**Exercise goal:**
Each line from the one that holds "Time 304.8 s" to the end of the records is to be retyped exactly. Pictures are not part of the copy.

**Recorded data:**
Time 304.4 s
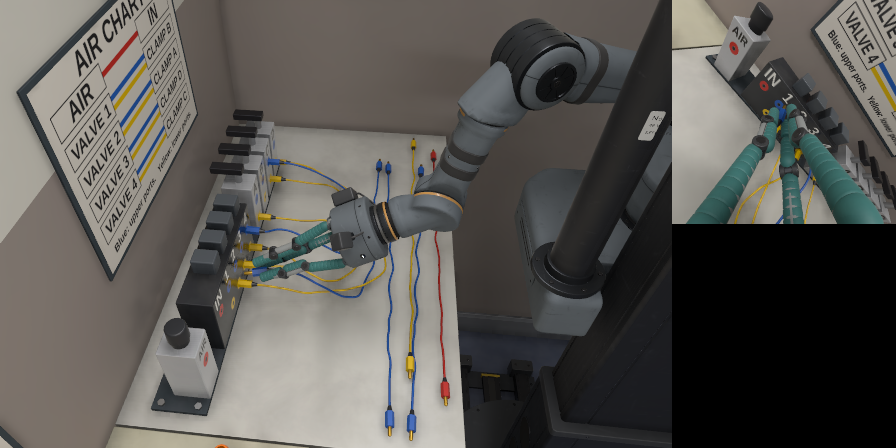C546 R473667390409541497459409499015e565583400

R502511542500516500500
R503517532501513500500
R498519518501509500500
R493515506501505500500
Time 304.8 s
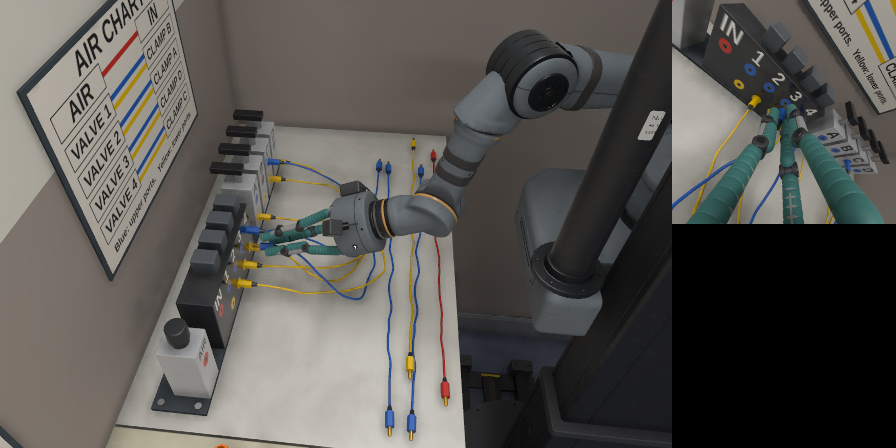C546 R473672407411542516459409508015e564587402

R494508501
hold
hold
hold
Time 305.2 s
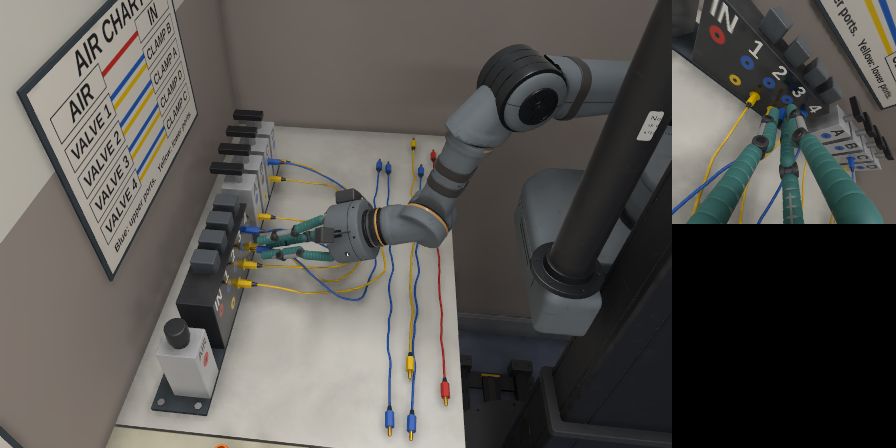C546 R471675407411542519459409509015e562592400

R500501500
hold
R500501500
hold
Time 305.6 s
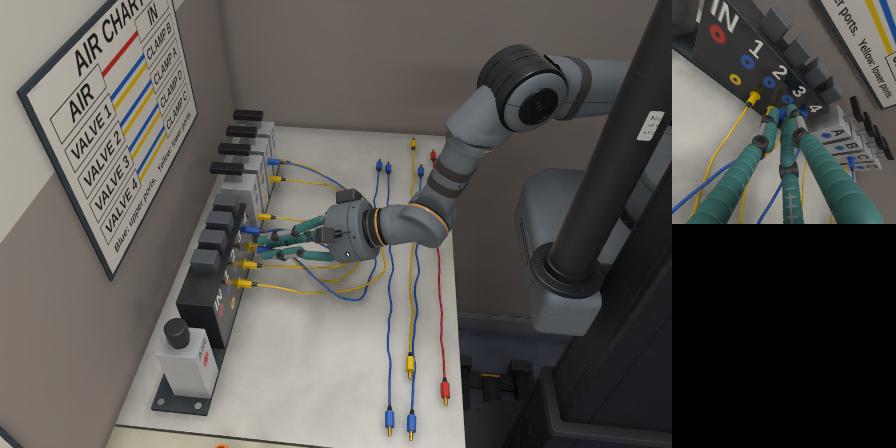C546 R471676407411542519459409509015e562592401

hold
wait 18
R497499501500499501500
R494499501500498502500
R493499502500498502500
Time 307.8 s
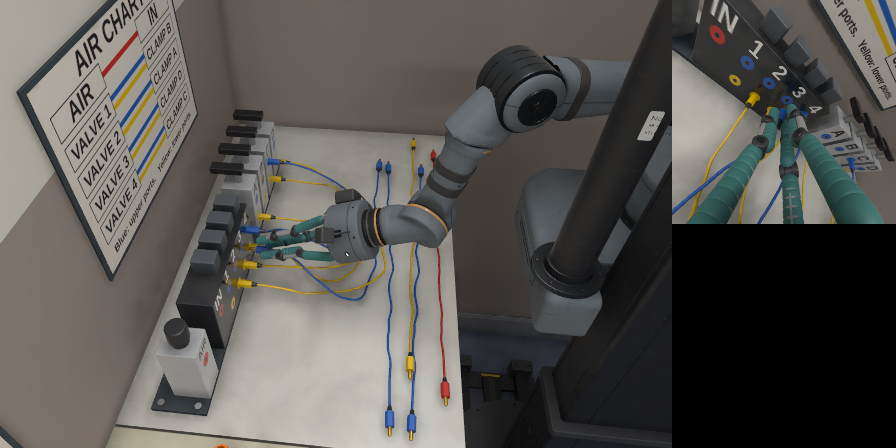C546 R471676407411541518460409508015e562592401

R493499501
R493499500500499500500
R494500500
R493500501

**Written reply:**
Time 304.8 s
C546 R473672407411542516459409508015e564587402

R494508501
hold
hold
hold
Time 305.2 s
C546 R471675407411542519459409509015e562592400

R500501500
hold
R500501500
hold
Time 305.6 s
C546 R471676407411542519459409509015e562592401

hold
wait 18
R497499501500499501500
R494499501500498502500
R493499502500498502500
Time 307.8 s
C546 R471676407411541518460409508015e562592401

R493499501
R493499500500499500500
R494500500
R493500501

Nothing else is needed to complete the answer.